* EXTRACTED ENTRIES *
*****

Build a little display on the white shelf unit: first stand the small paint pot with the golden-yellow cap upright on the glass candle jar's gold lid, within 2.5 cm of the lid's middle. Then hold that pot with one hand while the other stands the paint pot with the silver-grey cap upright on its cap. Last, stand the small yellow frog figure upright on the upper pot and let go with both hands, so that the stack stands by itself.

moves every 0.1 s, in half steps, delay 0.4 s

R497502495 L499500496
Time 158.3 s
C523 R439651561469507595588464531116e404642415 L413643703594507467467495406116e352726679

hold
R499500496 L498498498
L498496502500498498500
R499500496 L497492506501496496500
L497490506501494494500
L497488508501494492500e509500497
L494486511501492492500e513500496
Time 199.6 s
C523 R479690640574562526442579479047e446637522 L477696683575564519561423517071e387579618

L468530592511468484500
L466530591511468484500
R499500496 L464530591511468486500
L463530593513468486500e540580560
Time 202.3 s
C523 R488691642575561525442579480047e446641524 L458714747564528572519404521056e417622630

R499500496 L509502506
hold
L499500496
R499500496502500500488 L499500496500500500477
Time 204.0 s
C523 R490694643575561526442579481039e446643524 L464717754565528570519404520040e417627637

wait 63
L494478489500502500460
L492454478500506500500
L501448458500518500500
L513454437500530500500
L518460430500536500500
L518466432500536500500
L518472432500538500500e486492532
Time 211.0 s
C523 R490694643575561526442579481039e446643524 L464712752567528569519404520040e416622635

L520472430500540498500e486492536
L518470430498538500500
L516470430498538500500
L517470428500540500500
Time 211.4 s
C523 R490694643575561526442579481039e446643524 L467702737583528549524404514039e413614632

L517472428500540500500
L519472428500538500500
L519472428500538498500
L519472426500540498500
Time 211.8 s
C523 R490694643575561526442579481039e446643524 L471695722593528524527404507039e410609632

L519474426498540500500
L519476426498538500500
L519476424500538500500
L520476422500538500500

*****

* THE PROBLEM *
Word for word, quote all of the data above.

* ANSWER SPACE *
Build a little display on the white shelf unit: first stand the small paint pot with the golden-yellow cap upright on the glass candle jar's gold lid, within 2.5 cm of the lid's middle. Then hold that pot with one hand while the other stands the paint pot with the silver-grey cap upright on its cap. Last, stand the small yellow frog figure upright on the upper pot and let go with both hands, so that the stack stands by itself.

moves every 0.1 s, in half steps, delay 0.4 s

R497502495 L499500496
Time 158.3 s
C523 R439651561469507595588464531116e404642415 L413643703594507467467495406116e352726679

hold
R499500496 L498498498
L498496502500498498500
R499500496 L497492506501496496500
L497490506501494494500
L497488508501494492500e509500497
L494486511501492492500e513500496
Time 199.6 s
C523 R479690640574562526442579479047e446637522 L477696683575564519561423517071e387579618

L468530592511468484500
L466530591511468484500
R499500496 L464530591511468486500
L463530593513468486500e540580560
Time 202.3 s
C523 R488691642575561525442579480047e446641524 L458714747564528572519404521056e417622630

R499500496 L509502506
hold
L499500496
R499500496502500500488 L499500496500500500477
Time 204.0 s
C523 R490694643575561526442579481039e446643524 L464717754565528570519404520040e417627637

wait 63
L494478489500502500460
L492454478500506500500
L501448458500518500500
L513454437500530500500
L518460430500536500500
L518466432500536500500
L518472432500538500500e486492532
Time 211.0 s
C523 R490694643575561526442579481039e446643524 L464712752567528569519404520040e416622635

L520472430500540498500e486492536
L518470430498538500500
L516470430498538500500
L517470428500540500500
Time 211.4 s
C523 R490694643575561526442579481039e446643524 L467702737583528549524404514039e413614632

L517472428500540500500
L519472428500538500500
L519472428500538498500
L519472426500540498500
Time 211.8 s
C523 R490694643575561526442579481039e446643524 L471695722593528524527404507039e410609632

L519474426498540500500
L519476426498538500500
L519476424500538500500
L520476422500538500500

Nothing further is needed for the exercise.